While working on a demonstration of NAG random number generators in Excel and their application in option pricing using the Monte Carlo method I noticed a considerable discrepancy in results while using unscrambled Sobol quasirandom numbers. Well, to start with, how do you price a European option when the underlying asset follows geometric Brownian motion? Basically for each random number you simulate what the price of the asset will be in, say T=1 year, moving in one step from the starting time point t=0 to the end point t=T, calculate the payoff, and the average value of all payoffs will be our desired option price (Monte Carlo methods for option pricing). I’m not going to get into the details of Monte Carlo method, that will be covered in a paper I'm currently working on. The idea is that this simulation works very well and gives good convergence to the result obtained using the close-form formula, no surprises here. The stock prices have log-normal distribution, as expected. This is illustrated in the figure below. This histogram groups the stock prices from 20000 simulations.

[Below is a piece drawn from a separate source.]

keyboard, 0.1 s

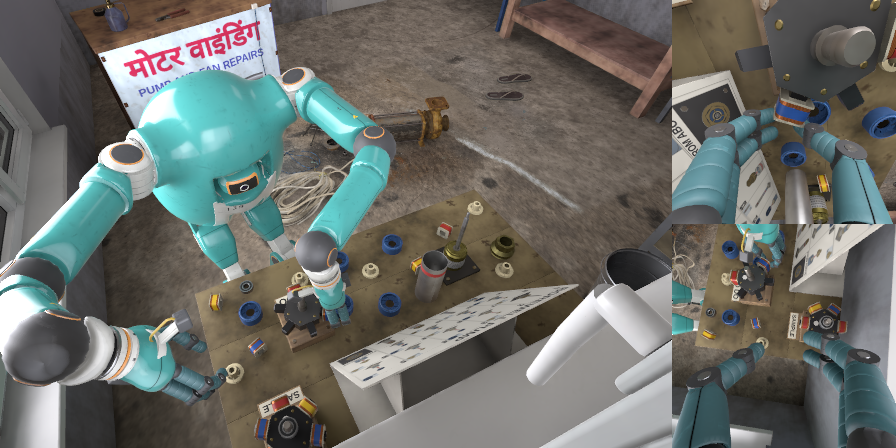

One could however want to price Asian options, which are path-dependent. The payoff of such options depends not on the final price of the asset (as in European options), but on the average price of the asset throughout the life of the option. We therefore need to generate a path of stock prices, so we’ll move from t=0 to t=T not in one step as previously, but in many steps, say 252 (this is the average number of trading days per year). In practice we generate 252 random numbers, generate a path of the asset price and for the final step we calculate the payoff. This is done for every Monte Carlo simulation, so as you’ve probably noticed we need 252 times more random numbers than in case of the European option. The quantity is not an issue, the Sobol sequence is long enough. What happens is that in case of such pathwise Monte Carlo simulation the distribution is not log-normal, it doesn’t actually resemble any distribution, as can be seen below.



Why is that? Why do the quasirandom numbers fail? The simulation using the same data, but pseudorandom numbers instead of quasirandom, does return stock prices that are log-normally distributed (below).



What is going on here? Well, I know the answer, it took me some time to realise, and it would have taken more time if not the help of my colleagues Jacques and Robert. Do you, dear reader of this blog, know why it is like this? Is this just an easter egg, or an interesting property of quasirandom numbers? Happy Easter!